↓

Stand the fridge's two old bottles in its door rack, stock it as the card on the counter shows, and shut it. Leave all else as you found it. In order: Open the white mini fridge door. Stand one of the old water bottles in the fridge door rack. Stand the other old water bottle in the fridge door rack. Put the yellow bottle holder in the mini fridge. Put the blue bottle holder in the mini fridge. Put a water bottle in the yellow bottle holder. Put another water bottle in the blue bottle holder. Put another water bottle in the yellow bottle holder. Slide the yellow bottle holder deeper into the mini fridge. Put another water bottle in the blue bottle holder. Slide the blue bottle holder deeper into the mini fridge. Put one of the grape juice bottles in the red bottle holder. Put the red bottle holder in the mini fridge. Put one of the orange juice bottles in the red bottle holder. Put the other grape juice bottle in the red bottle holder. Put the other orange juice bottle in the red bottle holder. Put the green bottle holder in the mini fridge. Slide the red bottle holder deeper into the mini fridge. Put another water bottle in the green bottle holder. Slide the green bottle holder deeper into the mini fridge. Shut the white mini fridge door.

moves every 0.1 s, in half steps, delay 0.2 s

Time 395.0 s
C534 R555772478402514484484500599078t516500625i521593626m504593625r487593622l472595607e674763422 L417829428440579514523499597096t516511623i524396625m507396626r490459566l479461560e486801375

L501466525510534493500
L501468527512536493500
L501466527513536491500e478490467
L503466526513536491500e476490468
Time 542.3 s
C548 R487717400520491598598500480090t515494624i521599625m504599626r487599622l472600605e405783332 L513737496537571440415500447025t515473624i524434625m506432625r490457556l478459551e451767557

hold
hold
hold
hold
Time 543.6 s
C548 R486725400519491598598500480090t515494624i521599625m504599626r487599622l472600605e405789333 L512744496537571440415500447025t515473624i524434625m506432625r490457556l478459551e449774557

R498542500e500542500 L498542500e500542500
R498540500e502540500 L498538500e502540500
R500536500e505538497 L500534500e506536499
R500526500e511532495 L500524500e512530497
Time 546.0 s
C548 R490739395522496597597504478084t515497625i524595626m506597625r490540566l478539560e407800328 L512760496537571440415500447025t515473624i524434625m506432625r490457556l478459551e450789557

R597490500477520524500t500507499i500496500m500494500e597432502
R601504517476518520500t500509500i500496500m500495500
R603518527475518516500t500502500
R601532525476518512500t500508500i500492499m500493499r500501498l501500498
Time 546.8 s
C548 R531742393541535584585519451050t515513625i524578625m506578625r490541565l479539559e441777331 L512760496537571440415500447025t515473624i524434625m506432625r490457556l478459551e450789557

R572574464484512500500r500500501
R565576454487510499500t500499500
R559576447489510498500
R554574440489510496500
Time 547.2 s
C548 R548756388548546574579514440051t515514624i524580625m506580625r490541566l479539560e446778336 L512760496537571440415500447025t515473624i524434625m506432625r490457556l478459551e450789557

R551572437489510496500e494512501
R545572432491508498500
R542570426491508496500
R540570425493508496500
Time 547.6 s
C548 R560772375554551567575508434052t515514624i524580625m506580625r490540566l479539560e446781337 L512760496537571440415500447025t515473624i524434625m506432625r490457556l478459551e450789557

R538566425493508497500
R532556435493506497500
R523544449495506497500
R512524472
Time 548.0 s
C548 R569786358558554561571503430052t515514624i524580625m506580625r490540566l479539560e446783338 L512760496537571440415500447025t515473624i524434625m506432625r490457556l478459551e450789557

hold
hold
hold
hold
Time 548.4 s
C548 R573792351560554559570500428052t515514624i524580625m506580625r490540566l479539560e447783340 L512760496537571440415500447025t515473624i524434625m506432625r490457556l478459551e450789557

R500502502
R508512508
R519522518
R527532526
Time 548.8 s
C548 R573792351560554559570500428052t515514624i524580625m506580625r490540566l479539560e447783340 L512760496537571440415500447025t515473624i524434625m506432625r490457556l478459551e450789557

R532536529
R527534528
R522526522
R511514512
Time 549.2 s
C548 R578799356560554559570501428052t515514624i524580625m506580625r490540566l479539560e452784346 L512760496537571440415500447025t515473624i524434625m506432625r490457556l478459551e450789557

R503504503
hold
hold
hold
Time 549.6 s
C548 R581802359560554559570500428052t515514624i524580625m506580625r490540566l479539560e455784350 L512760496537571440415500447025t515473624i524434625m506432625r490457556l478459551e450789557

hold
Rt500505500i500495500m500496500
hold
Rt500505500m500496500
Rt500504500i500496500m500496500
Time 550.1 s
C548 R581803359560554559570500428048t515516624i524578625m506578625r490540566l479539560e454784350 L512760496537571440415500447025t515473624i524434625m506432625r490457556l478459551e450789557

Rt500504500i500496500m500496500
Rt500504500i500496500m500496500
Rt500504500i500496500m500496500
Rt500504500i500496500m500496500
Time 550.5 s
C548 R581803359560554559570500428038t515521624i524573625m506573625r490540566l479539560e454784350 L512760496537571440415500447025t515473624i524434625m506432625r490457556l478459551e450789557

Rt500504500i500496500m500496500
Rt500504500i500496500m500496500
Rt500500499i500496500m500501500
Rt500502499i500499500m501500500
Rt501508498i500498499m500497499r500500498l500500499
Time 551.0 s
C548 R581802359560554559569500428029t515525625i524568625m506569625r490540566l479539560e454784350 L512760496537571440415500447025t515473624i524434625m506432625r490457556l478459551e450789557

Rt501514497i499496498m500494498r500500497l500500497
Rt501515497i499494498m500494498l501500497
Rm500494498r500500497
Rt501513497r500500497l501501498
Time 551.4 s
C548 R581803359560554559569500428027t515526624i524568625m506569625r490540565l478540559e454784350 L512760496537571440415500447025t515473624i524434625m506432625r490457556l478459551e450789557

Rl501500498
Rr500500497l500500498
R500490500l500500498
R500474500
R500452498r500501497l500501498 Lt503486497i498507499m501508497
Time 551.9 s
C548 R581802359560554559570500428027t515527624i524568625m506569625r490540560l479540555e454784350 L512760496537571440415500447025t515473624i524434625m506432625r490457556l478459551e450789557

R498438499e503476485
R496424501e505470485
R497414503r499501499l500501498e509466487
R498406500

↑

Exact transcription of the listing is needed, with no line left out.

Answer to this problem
Stand the fridge's two old bottles in its door rack, stock it as the card on the counter shows, and shut it. Leave all else as you found it. In order: Open the white mini fridge door. Stand one of the old water bottles in the fridge door rack. Stand the other old water bottle in the fridge door rack. Put the yellow bottle holder in the mini fridge. Put the blue bottle holder in the mini fridge. Put a water bottle in the yellow bottle holder. Put another water bottle in the blue bottle holder. Put another water bottle in the yellow bottle holder. Slide the yellow bottle holder deeper into the mini fridge. Put another water bottle in the blue bottle holder. Slide the blue bottle holder deeper into the mini fridge. Put one of the grape juice bottles in the red bottle holder. Put the red bottle holder in the mini fridge. Put one of the orange juice bottles in the red bottle holder. Put the other grape juice bottle in the red bottle holder. Put the other orange juice bottle in the red bottle holder. Put the green bottle holder in the mini fridge. Slide the red bottle holder deeper into the mini fridge. Put another water bottle in the green bottle holder. Slide the green bottle holder deeper into the mini fridge. Shut the white mini fridge door.

moves every 0.1 s, in half steps, delay 0.2 s

Time 395.0 s
C534 R555772478402514484484500599078t516500625i521593626m504593625r487593622l472595607e674763422 L417829428440579514523499597096t516511623i524396625m507396626r490459566l479461560e486801375

L501466525510534493500
L501468527512536493500
L501466527513536491500e478490467
L503466526513536491500e476490468
Time 542.3 s
C548 R487717400520491598598500480090t515494624i521599625m504599626r487599622l472600605e405783332 L513737496537571440415500447025t515473624i524434625m506432625r490457556l478459551e451767557

hold
hold
hold
hold
Time 543.6 s
C548 R486725400519491598598500480090t515494624i521599625m504599626r487599622l472600605e405789333 L512744496537571440415500447025t515473624i524434625m506432625r490457556l478459551e449774557

R498542500e500542500 L498542500e500542500
R498540500e502540500 L498538500e502540500
R500536500e505538497 L500534500e506536499
R500526500e511532495 L500524500e512530497
Time 546.0 s
C548 R490739395522496597597504478084t515497625i524595626m506597625r490540566l478539560e407800328 L512760496537571440415500447025t515473624i524434625m506432625r490457556l478459551e450789557

R597490500477520524500t500507499i500496500m500494500e597432502
R601504517476518520500t500509500i500496500m500495500
R603518527475518516500t500502500
R601532525476518512500t500508500i500492499m500493499r500501498l501500498
Time 546.8 s
C548 R531742393541535584585519451050t515513625i524578625m506578625r490541565l479539559e441777331 L512760496537571440415500447025t515473624i524434625m506432625r490457556l478459551e450789557

R572574464484512500500r500500501
R565576454487510499500t500499500
R559576447489510498500
R554574440489510496500
Time 547.2 s
C548 R548756388548546574579514440051t515514624i524580625m506580625r490541566l479539560e446778336 L512760496537571440415500447025t515473624i524434625m506432625r490457556l478459551e450789557

R551572437489510496500e494512501
R545572432491508498500
R542570426491508496500
R540570425493508496500
Time 547.6 s
C548 R560772375554551567575508434052t515514624i524580625m506580625r490540566l479539560e446781337 L512760496537571440415500447025t515473624i524434625m506432625r490457556l478459551e450789557

R538566425493508497500
R532556435493506497500
R523544449495506497500
R512524472
Time 548.0 s
C548 R569786358558554561571503430052t515514624i524580625m506580625r490540566l479539560e446783338 L512760496537571440415500447025t515473624i524434625m506432625r490457556l478459551e450789557

hold
hold
hold
hold
Time 548.4 s
C548 R573792351560554559570500428052t515514624i524580625m506580625r490540566l479539560e447783340 L512760496537571440415500447025t515473624i524434625m506432625r490457556l478459551e450789557

R500502502
R508512508
R519522518
R527532526
Time 548.8 s
C548 R573792351560554559570500428052t515514624i524580625m506580625r490540566l479539560e447783340 L512760496537571440415500447025t515473624i524434625m506432625r490457556l478459551e450789557

R532536529
R527534528
R522526522
R511514512
Time 549.2 s
C548 R578799356560554559570501428052t515514624i524580625m506580625r490540566l479539560e452784346 L512760496537571440415500447025t515473624i524434625m506432625r490457556l478459551e450789557

R503504503
hold
hold
hold
Time 549.6 s
C548 R581802359560554559570500428052t515514624i524580625m506580625r490540566l479539560e455784350 L512760496537571440415500447025t515473624i524434625m506432625r490457556l478459551e450789557

hold
Rt500505500i500495500m500496500
hold
Rt500505500m500496500
Rt500504500i500496500m500496500
Time 550.1 s
C548 R581803359560554559570500428048t515516624i524578625m506578625r490540566l479539560e454784350 L512760496537571440415500447025t515473624i524434625m506432625r490457556l478459551e450789557

Rt500504500i500496500m500496500
Rt500504500i500496500m500496500
Rt500504500i500496500m500496500
Rt500504500i500496500m500496500
Time 550.5 s
C548 R581803359560554559570500428038t515521624i524573625m506573625r490540566l479539560e454784350 L512760496537571440415500447025t515473624i524434625m506432625r490457556l478459551e450789557

Rt500504500i500496500m500496500
Rt500504500i500496500m500496500
Rt500500499i500496500m500501500
Rt500502499i500499500m501500500
Rt501508498i500498499m500497499r500500498l500500499
Time 551.0 s
C548 R581802359560554559569500428029t515525625i524568625m506569625r490540566l479539560e454784350 L512760496537571440415500447025t515473624i524434625m506432625r490457556l478459551e450789557

Rt501514497i499496498m500494498r500500497l500500497
Rt501515497i499494498m500494498l501500497
Rm500494498r500500497
Rt501513497r500500497l501501498
Time 551.4 s
C548 R581803359560554559569500428027t515526624i524568625m506569625r490540565l478540559e454784350 L512760496537571440415500447025t515473624i524434625m506432625r490457556l478459551e450789557

Rl501500498
Rr500500497l500500498
R500490500l500500498
R500474500
R500452498r500501497l500501498 Lt503486497i498507499m501508497
Time 551.9 s
C548 R581802359560554559570500428027t515527624i524568625m506569625r490540560l479540555e454784350 L512760496537571440415500447025t515473624i524434625m506432625r490457556l478459551e450789557

R498438499e503476485
R496424501e505470485
R497414503r499501499l500501498e509466487
R498406500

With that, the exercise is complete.